Der eigentliche Sinn des Wortes Sadismus steht im Zusammenhang mit dem Sexualverhalten. „Sadismus und Masochismus nennt man Sexualverhalten mit Zufügen und Erleiden von Schmerzen. Zwischen den Extremformen wie Fesseln und Schlagen...Die aktive bzw. passive Version ist zwischen den Partnern komplementär oder aber individuell ambitendent angelegt: die Lust am Quälen und am Leiden liegen nahe beieinander und können sich auch zugleich äußern (Sadomasochismus).“

 

Das die Natur des Menschen mit dem Sadismus verknüpft ist, hatte schon der Namensgeber des Wortes, der französische Schriftsteller Marquis de Sade in seinen Romanen sehr deutlich geschildert.

 

Die Definition aus der Sexualpathologie weist den Weg in Richtung Lust am Quälen und Leiden.
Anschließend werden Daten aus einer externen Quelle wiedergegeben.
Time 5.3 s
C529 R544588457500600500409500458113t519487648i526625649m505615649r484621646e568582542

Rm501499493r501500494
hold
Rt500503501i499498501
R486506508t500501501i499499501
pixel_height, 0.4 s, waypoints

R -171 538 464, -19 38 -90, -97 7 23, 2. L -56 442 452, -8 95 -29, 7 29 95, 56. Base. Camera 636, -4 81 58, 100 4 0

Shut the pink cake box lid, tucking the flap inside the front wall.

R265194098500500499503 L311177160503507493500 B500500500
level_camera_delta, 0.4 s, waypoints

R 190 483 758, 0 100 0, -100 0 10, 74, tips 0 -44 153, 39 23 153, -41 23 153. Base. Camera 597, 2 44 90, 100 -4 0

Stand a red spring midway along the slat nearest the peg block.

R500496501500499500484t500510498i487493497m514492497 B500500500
Diese Lust am Quälen und Leiden durchdringt nicht nur die Leser von Horrorromanen, sondern auch unseren Alltag – Siehe das am Anfang erwähnte Unfallbeispiel. Nicht nur die Schaulustigen empfinden Lust am Leiden, sondern auch Menschen, die die neuesten Tragödien der Nachrichten verfolgen. Die Lust an der Macht ist in der Politik, wie auch in der Arbeitswelt bekannt. Die Verbindung zwischen Macht und Gewalt erfährt im Krieg bestialische Ausmaße. Menschen verhalten sich anders, wenn sie absolute Macht über andere gewinnen. Der Mißbrauch  von wehrlosen Frauen und das Mittel der Folter sind im Krieg ein häufiges Phänomen, aber auch in friedlichen Zeiten scheint die Lust am Quälen nicht zu enden, genannt seien hier die Gewaltausschreitung während größerer Veranstaltungen, die aus dem Gefühl des Einzelnen resultieren, das er die Macht der Masse hinter sich weiß.

 

Die Fiktion der Gewalt in Stephen Kings Romanen ist von der Realität nicht weit entfernt, doch der Kontext des Übersinnlichen, bzw. des Unerklärlichen und Absurden des Alltags, ist für den Leser weniger real und damit weniger bedrohlich, das Empfinden bleibt. Lust an der Gewalt, an Angst, am Leiden und am Quälen wird auch in Stephen Kings Romanen empfunden.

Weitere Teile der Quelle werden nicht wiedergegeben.